I tried: To get $50\%$ (200 marks) in the test, \begin{align*} (100 - x)4 -x & = 200\\ 400 - 5x & = 200\\ 5x & = 200\\ x & = 40 \end{align*} incorrect
Should the person attempt $60$ questions to pass the test?
The formulation of the question is a little bit odd to me, since whatever the number of questions the person answers, there is a possibility of failing. Obviously, the person will get $120$ points from the questions they are sure of knowing the answer to, so they need $80$ additional points out of the $70$ other questions. They may answer $20$ questions and luckily get them all correct, or answer $70$ questions and get the all wrong, losing $70$ points. What we can do is to compute the probability of passing the test as a function of the number of questions answered randomly, and mazimize this probability
Assume that the person answers randomly $n$ questions, where $0\le n\le 70$ and $Y$ the number of correct answers to these questions. Then $Y$ has a binomial distribution of parameters $n$ and $1/4$. Their score will be
$$X=120 + 4Y + (-1)(n-Y) = 120-n + 5Y$$
so the probability $p(n)$ of passing the test is
$p(n)=P(X\ge 200) = P(120-n+5Y \ge 200) = P(Y \ge 16 + \frac{n}{5})= \sum_{\lceil 16+\frac{n}{5} \rceil}^n \binom{n}{k}\left(\frac{1}{4}\right)^k\left(\frac{1}{4}\right)^{n-k}$
Using a computer, we see that $p(n)$ is very small for every $n$ and it is maximum when $n=70$ with a whooping $p(70)=0.000824$ probability of passing the test. They'd better study than rely on luck to pass the exam.
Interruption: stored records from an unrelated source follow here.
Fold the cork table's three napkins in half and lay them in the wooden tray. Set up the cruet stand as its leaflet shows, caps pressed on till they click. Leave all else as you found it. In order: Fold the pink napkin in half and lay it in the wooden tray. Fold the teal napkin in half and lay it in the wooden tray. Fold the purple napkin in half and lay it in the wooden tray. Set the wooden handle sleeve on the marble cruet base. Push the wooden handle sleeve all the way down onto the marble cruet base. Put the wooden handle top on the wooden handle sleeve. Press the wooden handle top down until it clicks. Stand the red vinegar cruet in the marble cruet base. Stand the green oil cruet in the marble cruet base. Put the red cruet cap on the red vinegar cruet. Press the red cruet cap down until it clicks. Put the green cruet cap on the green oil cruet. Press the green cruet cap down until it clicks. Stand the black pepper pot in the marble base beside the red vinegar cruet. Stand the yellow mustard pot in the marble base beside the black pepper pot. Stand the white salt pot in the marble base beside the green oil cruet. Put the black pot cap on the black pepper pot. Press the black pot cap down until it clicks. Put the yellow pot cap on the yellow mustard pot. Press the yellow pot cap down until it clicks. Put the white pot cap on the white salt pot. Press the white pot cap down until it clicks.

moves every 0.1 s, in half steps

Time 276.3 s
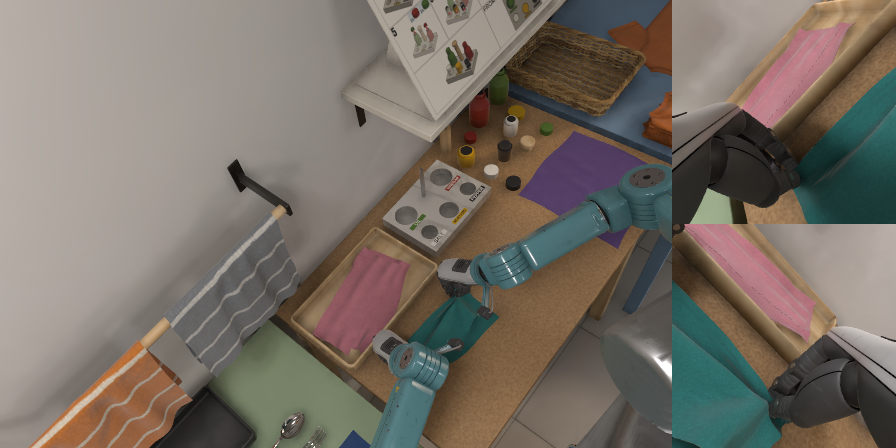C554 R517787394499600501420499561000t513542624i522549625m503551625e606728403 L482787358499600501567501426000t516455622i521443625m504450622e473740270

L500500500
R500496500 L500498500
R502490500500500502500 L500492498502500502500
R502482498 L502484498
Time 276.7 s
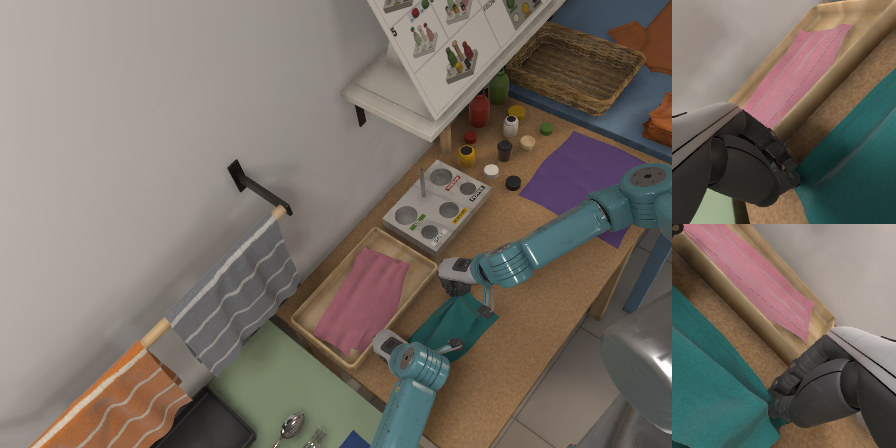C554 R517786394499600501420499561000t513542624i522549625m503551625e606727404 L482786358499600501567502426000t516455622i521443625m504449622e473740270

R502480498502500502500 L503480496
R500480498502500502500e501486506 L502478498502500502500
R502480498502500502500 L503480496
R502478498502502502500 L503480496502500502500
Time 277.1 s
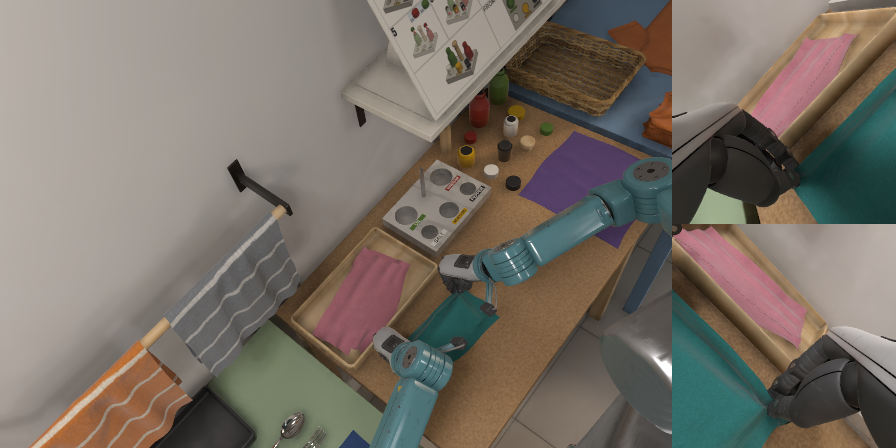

We may also count the average number of points the person will make on the test by answering randomly $n$ questions. Using the notations above, we have $E(Y)=\frac{n}{4}$ so
$$E(X)=120-n+ 5E(Y) = 120 + \frac{n}{4}$$
We have $E(X)\ge 200 \iff n \ge 320$. This explains why the probability of passing the test is extremely low. Intuitively, each time the person answers $4$ questions randomly, they will lose $3$ points and gain $4$ so a net gain of only $1$ point.